The Honda NX250 is a crossover dual-sport motorcycle produced by Honda, available in the United States from 1988 through 1990. It is a lightweight bike intended for both on-road and off-road riding. The NX250 featured the new MD21E engine which is a liquid-cooled, 249 cc, single-cylinder, four-valve, DOHC, four-stroke with an electric start. It has a bore and stroke of 70.0 × 64.8 mm, 11 to 1 compression ratio, and a six-speed transmission. The suspension has 37 mm forks with 8.7 inches travel up front, and Pro-Link with 7.9" in the rear. The NX250 has a 1350 mm wheelbase and a dry weight of 118 kg. The seat height is 820 mm.
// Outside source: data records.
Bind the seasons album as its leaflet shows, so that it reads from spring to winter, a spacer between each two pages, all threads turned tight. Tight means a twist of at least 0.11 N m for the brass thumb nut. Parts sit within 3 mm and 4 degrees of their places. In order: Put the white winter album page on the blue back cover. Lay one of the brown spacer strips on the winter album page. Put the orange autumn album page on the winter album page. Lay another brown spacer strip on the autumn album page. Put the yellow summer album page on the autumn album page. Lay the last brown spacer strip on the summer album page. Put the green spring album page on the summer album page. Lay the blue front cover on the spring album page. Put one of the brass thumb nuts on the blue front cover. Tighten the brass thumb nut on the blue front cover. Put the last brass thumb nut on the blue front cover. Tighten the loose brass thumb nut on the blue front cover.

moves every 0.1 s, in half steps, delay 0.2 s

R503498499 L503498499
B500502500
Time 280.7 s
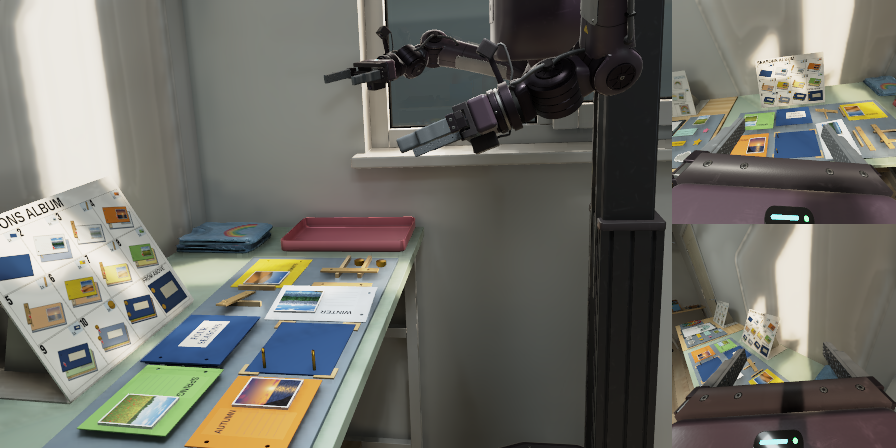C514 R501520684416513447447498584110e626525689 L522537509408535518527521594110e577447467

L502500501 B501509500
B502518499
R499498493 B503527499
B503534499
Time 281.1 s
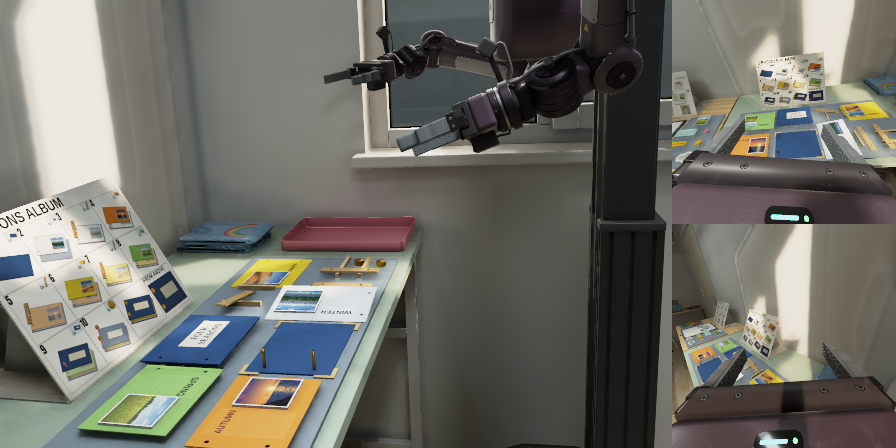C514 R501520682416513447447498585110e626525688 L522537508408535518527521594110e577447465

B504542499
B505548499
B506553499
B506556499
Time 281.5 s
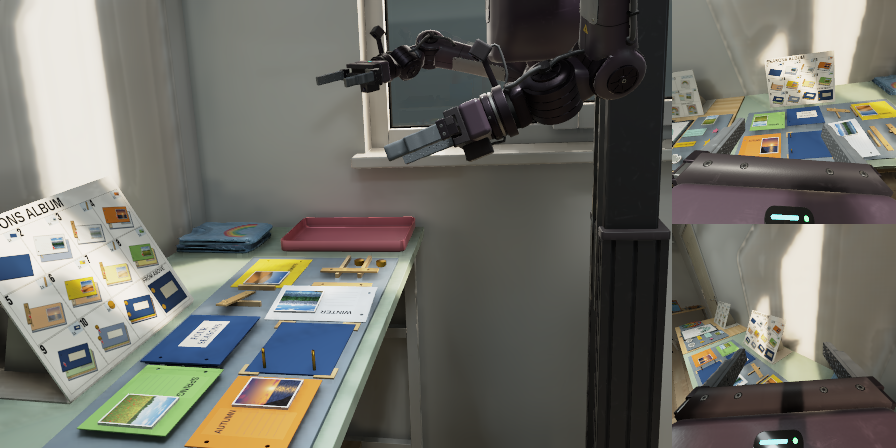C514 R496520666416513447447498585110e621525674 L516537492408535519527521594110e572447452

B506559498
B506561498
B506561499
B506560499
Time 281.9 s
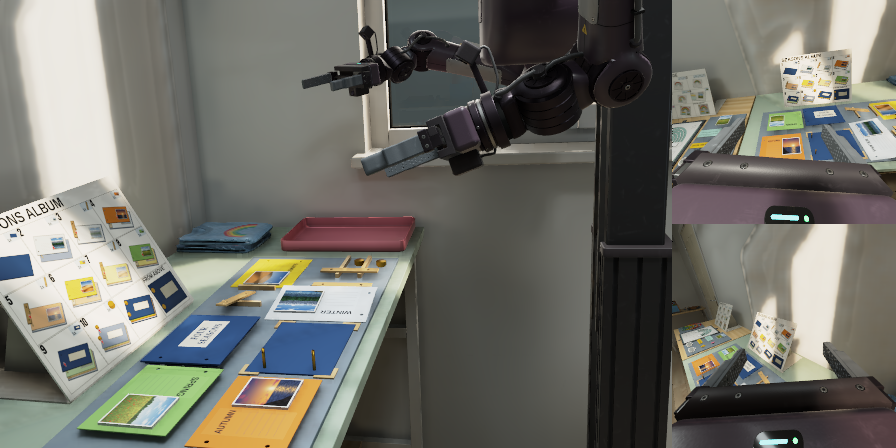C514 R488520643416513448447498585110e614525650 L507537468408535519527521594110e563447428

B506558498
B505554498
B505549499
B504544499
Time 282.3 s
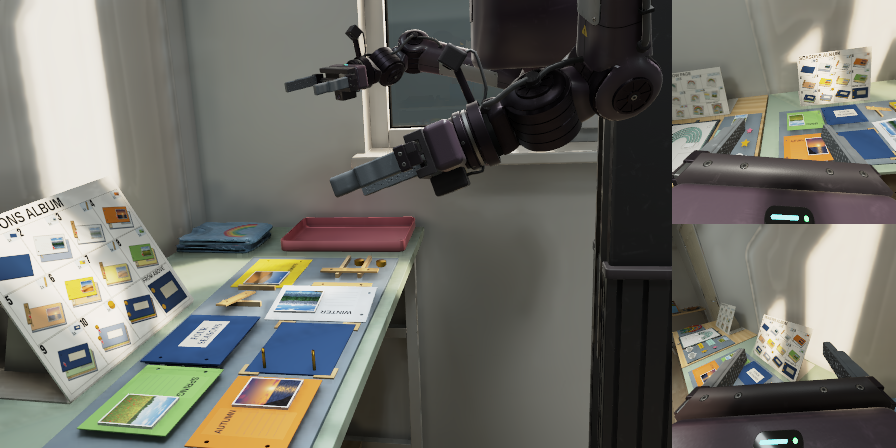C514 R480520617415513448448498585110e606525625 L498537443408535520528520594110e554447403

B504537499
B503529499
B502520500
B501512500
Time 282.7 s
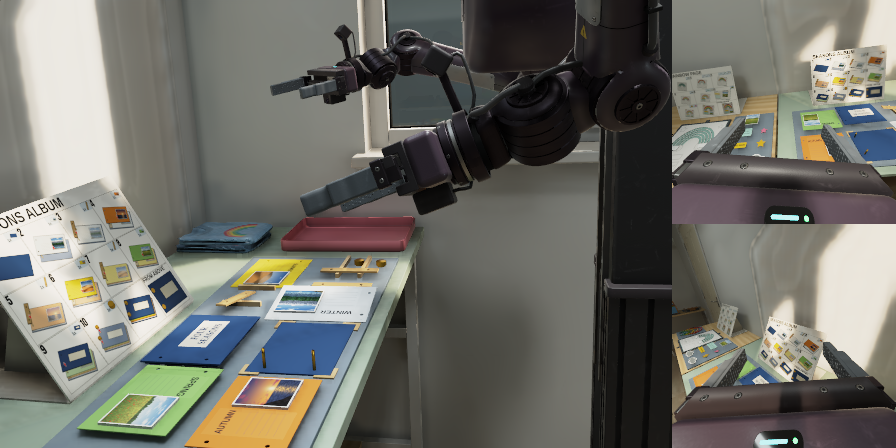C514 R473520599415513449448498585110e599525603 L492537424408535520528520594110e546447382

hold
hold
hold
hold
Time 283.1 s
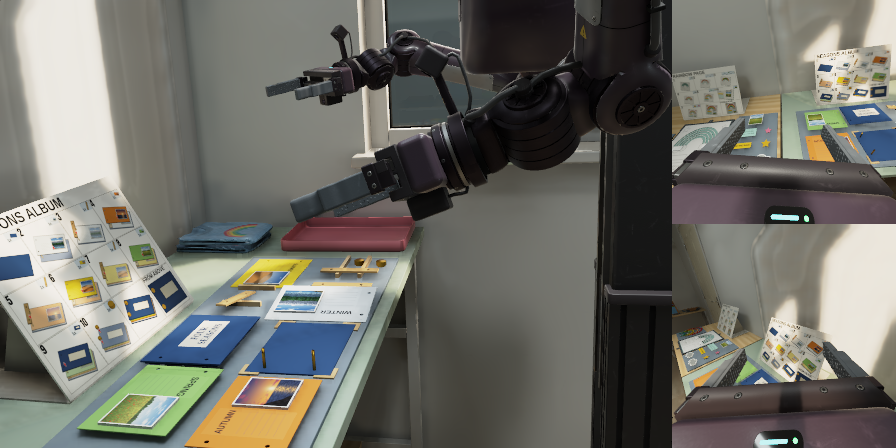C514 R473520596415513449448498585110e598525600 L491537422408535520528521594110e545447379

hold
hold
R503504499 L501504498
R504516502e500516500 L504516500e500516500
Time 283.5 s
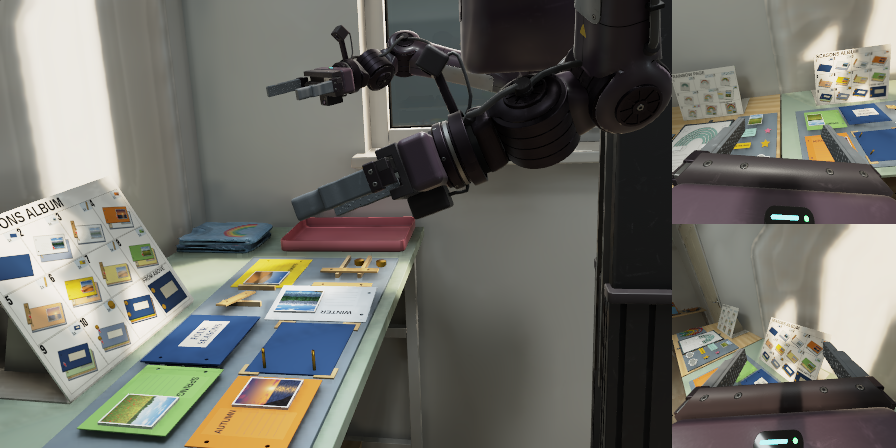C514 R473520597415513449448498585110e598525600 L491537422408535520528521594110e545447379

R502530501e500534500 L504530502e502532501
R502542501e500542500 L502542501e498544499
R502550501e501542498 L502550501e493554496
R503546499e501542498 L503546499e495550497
In some countries Honda continued production of the NX250 up to 1993, where it was named Honda NX250 Dominator.

==AX-1==
The Honda AX-1 is a modified version of Honda NX250 intended only for the Japanese market but was offered in Oceania. Using the same chassis as the NX250, the AX-1 came standard with alloy rims, aluminum Pro-Link rear suspension this time with a rear disc brake, dual round headlights, taller cams, stainless steel exhaust and different carburetor settings. The valve clearance check interval is every 24000 mi.

Spares commonality with NX250 is high, but certain parts are rare, such as the rear luggage rack, exhaust heat shield, cylinder heads and valve guides and headlights. However, the MD21E engine is known to run to over 100,000km without major overhaul. Part of this is due to an extremely durable Nikasil-coated cylinder bore. Nikasil is a chemically deposited layer of silicon carbide, which is typically twice as hard (on the Mohs scale) as iron/steel liners. The rear cush drive rubbers are not available and owners have made their own by modifying Honda Civic suspension bushes of similar dimensions, although they rarely fail during the life of the vehicle.

There is a small but dedicated online community for the NX250 and AX-1. With the rise of popularity of adventure bikes, there is renewed interest in the Honda AX-1 primarily for its light weight and power exceeding modern contemporaries such as the Honda CRF250L.